Replace the “certificate-arn” with your certificate-arn, and “thedreaming.org” with your domain name. Notice here we specify the port to redirect to for HTTPS traffic via the “alb.ingress.kubernetes.io/ssl-redirect”. We have to specify this as a string: “443”, instead of as a bare number. This is because annotations can only have string values in Kubernetes.

This ingress looks a little strange, because it has two paths for “/*”. There’s some funny-business going on here in the controller, which you can read about in more detail at the bottom of this page, but the short version is that the first one will only match when we come in via HTTP, and will be ignored for HTTPS (because it would cause an infinite loop).
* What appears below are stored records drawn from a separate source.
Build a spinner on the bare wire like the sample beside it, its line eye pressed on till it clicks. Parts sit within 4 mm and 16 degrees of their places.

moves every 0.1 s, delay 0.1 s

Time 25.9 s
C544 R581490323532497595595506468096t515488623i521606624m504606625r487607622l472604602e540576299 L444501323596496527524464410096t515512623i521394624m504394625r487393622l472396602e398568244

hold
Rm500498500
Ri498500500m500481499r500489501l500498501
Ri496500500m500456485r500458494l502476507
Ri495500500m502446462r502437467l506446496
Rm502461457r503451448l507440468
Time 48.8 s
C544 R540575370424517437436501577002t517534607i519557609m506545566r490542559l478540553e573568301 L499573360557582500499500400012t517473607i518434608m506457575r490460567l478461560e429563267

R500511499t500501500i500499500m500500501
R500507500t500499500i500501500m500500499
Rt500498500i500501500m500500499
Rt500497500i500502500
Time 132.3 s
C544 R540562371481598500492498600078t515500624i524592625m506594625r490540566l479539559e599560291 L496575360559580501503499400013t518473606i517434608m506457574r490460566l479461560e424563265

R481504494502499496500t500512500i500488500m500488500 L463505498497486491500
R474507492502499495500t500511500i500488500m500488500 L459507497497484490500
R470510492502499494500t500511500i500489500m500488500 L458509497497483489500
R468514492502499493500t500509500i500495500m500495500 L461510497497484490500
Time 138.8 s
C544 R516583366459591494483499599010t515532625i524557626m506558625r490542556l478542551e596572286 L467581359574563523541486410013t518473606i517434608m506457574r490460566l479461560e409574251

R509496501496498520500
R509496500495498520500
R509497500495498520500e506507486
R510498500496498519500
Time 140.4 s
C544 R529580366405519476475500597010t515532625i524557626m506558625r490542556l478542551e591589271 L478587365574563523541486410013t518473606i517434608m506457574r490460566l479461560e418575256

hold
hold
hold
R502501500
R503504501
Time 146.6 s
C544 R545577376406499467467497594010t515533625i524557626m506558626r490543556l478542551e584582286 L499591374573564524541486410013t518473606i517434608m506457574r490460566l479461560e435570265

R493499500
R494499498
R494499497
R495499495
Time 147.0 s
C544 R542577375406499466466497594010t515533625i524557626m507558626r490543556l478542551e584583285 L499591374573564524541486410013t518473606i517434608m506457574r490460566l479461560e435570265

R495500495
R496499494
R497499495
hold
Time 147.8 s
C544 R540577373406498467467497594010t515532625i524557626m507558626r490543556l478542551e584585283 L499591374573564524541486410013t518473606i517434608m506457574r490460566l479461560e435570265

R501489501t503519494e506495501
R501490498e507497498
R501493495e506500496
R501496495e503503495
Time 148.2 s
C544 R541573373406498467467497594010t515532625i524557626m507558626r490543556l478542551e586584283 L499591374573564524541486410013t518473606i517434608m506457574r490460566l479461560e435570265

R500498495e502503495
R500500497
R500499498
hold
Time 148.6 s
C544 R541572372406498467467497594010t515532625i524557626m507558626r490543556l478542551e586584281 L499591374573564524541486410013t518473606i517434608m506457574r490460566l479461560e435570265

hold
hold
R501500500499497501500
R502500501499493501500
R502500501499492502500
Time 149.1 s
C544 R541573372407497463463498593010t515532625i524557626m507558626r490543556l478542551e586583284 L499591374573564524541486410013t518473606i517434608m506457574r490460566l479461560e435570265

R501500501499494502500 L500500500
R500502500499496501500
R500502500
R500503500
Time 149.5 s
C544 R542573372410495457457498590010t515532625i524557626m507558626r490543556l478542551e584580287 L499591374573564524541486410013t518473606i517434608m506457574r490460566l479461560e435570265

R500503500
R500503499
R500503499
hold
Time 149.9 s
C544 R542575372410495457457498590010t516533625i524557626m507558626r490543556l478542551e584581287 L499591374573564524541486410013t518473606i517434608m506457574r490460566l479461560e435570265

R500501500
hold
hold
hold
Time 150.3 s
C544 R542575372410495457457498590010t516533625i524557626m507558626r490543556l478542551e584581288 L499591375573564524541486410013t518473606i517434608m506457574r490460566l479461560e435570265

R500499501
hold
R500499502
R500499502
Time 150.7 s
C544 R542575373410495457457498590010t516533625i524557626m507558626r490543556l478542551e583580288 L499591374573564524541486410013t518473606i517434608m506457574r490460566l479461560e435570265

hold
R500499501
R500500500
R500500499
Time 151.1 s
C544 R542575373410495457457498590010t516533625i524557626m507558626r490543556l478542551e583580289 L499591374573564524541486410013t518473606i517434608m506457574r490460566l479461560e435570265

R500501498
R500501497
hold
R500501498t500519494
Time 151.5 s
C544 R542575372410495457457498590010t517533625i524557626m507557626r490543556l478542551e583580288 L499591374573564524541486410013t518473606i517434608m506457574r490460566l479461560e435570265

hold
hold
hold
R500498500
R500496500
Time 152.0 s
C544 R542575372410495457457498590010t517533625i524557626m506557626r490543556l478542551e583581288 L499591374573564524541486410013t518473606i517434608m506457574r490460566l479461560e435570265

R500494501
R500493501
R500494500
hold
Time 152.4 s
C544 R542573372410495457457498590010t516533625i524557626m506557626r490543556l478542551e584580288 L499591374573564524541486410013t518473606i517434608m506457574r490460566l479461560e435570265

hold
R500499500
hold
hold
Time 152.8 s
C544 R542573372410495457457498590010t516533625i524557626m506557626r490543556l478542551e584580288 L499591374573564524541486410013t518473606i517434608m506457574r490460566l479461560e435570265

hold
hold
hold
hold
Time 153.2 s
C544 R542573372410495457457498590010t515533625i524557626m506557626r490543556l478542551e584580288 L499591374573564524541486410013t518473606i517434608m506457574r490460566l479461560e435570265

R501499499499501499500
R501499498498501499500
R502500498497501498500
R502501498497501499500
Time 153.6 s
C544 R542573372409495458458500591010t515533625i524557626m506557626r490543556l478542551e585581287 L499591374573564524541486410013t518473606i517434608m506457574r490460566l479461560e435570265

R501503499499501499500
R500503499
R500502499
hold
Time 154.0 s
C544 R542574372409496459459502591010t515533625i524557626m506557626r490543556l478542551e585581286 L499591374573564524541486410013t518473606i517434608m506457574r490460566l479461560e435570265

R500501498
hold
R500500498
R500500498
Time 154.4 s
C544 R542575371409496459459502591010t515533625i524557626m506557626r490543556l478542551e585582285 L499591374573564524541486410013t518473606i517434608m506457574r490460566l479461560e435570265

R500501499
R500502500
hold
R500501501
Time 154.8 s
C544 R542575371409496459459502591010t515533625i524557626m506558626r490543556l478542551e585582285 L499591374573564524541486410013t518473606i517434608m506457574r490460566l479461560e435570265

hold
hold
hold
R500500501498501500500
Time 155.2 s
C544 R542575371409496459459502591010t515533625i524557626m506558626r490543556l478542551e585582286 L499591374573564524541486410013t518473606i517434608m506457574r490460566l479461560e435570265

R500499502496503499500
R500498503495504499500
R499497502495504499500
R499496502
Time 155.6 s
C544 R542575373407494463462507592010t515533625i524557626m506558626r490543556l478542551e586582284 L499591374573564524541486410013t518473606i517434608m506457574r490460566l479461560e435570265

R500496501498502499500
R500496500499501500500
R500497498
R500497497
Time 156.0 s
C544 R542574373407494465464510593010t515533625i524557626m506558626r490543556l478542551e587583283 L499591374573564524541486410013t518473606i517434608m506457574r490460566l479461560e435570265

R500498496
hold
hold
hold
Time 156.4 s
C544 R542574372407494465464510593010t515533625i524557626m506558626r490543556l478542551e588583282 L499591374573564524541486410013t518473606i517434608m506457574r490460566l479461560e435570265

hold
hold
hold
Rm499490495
Then, apply our 2048.yaml file again:

$ kubectl apply -f 2048.yaml
deployment.apps/game unchanged
service/gameservice unchanged
ingress.extensions/gameservice configured

In the AWS management console, you should see a new A record has been created for our domain name, and you should now be able to visit that domain and get to the HTTPS version of the site.

Conclusion

In part two of this tutorial we learned how to bring up a cluster in AWS, we learned a bit about security, and we learned about how to set up an Ingress to bring traffic into our cluster. In part three we’re going to look at some important concepts like volumes, stateful sets, and autoscaling.